One of the big security worries that crops up with such a deployment schedule is the pressure it puts on change management, code review, and other aspects of security scrutiny, he said.
"Any place that you have manual review, you just can't do that 1,000 times a day," Kim said. "Those manual reviews have to be turned into some sort of automated tests that get put into the continuous deployment pipeline."
However, this dovetails nicely into one of the four fundamentals that panelist David Mortman, chief security architect for enStratus, identified as critical to implementing DevOps methodology: culture, automation, measurement, and sharing.
"For me, DevOps is about doing your job right," he said. "There's a lot about speed and things like that, but for me it's about working effectively with other team members."
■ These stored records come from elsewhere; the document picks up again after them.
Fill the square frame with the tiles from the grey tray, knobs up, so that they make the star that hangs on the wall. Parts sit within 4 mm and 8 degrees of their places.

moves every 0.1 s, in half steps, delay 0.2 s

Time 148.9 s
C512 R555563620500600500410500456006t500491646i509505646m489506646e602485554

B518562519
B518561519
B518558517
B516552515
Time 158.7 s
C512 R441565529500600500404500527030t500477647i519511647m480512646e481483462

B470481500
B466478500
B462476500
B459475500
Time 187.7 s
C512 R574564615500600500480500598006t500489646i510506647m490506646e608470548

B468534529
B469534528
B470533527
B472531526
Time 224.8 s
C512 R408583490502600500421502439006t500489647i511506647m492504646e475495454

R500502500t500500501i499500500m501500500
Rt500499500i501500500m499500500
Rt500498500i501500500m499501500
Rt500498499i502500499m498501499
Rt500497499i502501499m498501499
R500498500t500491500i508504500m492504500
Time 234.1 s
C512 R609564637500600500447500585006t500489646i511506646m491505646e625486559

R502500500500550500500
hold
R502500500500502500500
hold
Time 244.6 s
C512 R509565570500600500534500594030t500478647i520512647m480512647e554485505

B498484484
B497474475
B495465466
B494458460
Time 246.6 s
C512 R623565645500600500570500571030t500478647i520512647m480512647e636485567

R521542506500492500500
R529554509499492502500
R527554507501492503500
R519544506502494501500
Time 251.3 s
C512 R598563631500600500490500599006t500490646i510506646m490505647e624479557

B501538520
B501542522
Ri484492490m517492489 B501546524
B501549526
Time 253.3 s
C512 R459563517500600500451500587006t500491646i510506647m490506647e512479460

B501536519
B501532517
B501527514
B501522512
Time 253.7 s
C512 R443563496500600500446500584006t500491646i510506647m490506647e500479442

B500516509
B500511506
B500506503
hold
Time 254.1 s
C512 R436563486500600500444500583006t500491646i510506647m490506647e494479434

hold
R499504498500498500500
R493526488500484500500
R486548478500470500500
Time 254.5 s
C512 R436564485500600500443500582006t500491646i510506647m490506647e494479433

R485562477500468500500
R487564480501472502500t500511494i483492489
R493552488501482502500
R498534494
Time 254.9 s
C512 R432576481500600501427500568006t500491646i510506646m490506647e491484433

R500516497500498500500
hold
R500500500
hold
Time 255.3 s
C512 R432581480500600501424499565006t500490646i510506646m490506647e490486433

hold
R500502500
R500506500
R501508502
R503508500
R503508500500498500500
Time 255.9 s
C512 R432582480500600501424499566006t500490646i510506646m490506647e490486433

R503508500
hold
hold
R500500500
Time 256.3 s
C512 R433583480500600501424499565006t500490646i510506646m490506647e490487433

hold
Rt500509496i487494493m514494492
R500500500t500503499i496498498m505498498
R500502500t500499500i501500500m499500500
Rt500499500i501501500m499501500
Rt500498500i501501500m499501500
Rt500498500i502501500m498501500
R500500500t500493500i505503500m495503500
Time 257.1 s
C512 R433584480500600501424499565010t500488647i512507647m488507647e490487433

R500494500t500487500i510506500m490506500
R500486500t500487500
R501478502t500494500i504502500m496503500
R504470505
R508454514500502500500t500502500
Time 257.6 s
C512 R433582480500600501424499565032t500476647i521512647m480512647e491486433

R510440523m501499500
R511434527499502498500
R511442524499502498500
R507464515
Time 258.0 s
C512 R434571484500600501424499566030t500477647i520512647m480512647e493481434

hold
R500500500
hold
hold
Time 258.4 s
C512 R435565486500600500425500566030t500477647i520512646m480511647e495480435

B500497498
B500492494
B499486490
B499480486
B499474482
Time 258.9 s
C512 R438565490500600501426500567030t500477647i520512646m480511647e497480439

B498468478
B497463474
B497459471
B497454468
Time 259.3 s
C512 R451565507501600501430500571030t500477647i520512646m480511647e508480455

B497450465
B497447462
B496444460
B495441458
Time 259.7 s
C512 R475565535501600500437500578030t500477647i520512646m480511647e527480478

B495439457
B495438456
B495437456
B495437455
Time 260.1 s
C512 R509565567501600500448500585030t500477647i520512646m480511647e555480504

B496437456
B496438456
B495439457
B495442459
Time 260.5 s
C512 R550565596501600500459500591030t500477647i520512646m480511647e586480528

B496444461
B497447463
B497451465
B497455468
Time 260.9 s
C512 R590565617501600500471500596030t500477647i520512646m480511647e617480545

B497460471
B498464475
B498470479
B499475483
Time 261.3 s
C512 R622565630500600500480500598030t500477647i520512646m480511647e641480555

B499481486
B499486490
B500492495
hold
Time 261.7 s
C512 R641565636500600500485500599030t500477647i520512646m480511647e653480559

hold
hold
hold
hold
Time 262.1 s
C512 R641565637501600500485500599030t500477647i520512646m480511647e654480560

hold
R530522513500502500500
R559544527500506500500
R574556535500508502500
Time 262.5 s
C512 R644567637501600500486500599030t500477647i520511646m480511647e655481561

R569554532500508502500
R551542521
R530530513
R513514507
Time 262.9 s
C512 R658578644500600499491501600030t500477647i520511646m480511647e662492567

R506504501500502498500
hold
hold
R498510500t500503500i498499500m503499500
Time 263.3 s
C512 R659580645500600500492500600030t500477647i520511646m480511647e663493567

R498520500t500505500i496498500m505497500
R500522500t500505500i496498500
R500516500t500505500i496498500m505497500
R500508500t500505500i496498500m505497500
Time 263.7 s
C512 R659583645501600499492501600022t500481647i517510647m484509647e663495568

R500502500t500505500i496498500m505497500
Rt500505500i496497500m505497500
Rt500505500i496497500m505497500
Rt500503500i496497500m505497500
Automation plays a huge part, and Mortman said that security can easily piggyback on the automated testing that DevOps naturally encourages.
"If you watch a lot of DevOps talks on the dev side, they talk about automating all of your unit tests and functional tests and integration tests," he said. "So one of the things I'm doing is working with one of our engineers to add security unit tests and functional tests to the code they're already writing. So that way, every time someone gets code properly committed, it gets tested for all of these things [and] if someone broke something or potentially broke something ... you find out immediately."
It's a principal that Twitter uses in its stack code analysis, Kim told the crowd.
"Basically, every time a developer hits 'save,' it runs static code analysis, and they'll get an email that said you just wrote a piece of code that creates this vulnerability, and here's how you fix it," he said. "It's not on code commit -- it's on save. That is integrating security in the daily work of developers and operations."
DevOps also affords organizations more opportunities to fix issues quickly, said Josh Corman, director of security intelligence for Akamai Technologies.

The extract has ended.